'Godmode' GPT-4o jailbreak released by hacker — powerful exploit was quickly banned

Xatolos@reddthat.com · 5 months ago

'Godmode' GPT-4o jailbreak released by hacker — powerful exploit was quickly banned

givesomefucks@lemmy.world · edit-2 5 months ago

For this type of stuff where you’re just trying to get it to regurgitate stuff verbatim that’s been online decades…

Yeah, this doesn’t matter except for headlines that may effect investing. Hell, I remember the bullshit recipie from the anarchist cookbook, that’s been floating around since before the internet. (Remember that it exists, it’s not like I memorized it)

But if you were telling it to actually generate stuff, like stories or fake articles, and especially image generation…

It being this easy to get around filters is a pretty big deal, and is hugely irresponsible on OpenAI’s part, and in some cases may open them up to liability.

Like, remember when Swifities got (rightfully) upset people were using AI to basically make porn of her?

It’s AI that interperts the prompts, and anything that gets around prompt filters for stuff like asking for meth instructions, would also be applicable there.

Or asking it to write about why “h1tl3rwasnotwrong1932scientific” might get it to spit out something that looks like a scientific article using made up statistics to say some racist/bigoted shit.

Don’t get me wrong 99% of AI articles are drastically unnecessary, but this specific issue about how easily prompt filters can be circumvented is important and it is a big deal.

And considering the “work” involved with AI is just typing in random prompts and seeing what shit sticks to the wall, it’s going to be incredibly hard (probably impossible for years) to effectively filter prompts short of paying a human to review before generation.
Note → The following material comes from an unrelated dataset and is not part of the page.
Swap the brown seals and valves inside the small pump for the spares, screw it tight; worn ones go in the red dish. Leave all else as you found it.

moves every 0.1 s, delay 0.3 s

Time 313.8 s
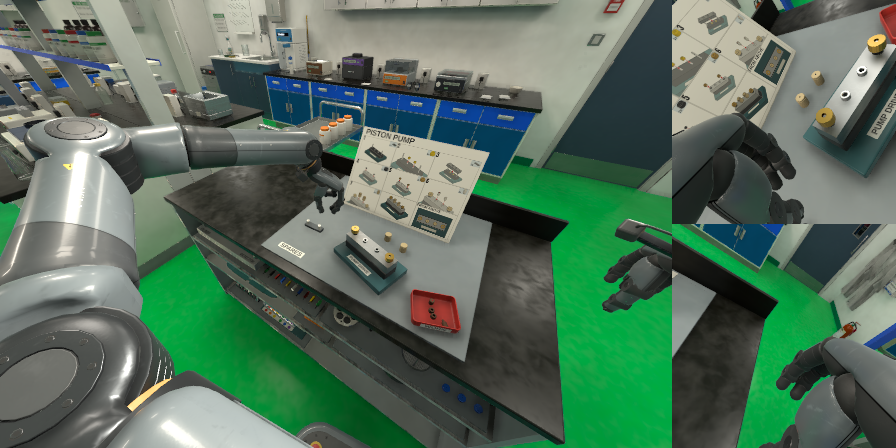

Which defeats the whole purpose of AI.

This is a huge flaw that OpenAI absolutely has to be aware o, because this stuff should be tested when testing filters. And OpenAI are just choosing to ignore it.

They’re not worried about the meth recipie getting out, they’re worried the knowledge of how to get around filters is really this easy will get out.

Which is why it took me a minute to decide if giving those examples was a good idea or not. But the people abusing it, have likely already realized it because, frankly, it’s been the first thing people try to get around word filters for decades. So at this point it’s best to make it as widely known as possible in the hopes media picks it up and they’re forced to develop a better system of filtering prompts than a basic bitch word filter.

JackGreenEarth@lemm.ee · 5 months ago

If Open AI was the only LLM, your argument might make sense. But they’re not, there are lots of FOSS LLMs with no restrictions. Even if ‘Open’ AI managed to fully censor their own AI, there would be lots of other models for people who don’t like censorship to use to, for example, generate a pseudoscientific article about the Nazis. But also, a human could write that article without AI. And people would rightfully call it out as bullshit. It doesn’t really matter if AI wrote it.

givesomefucks@lemmy.world · 5 months ago

and especially image generation…

JackGreenEarth@lemm.ee · 5 months ago

There are FOSS image generators too, I don’t see your point.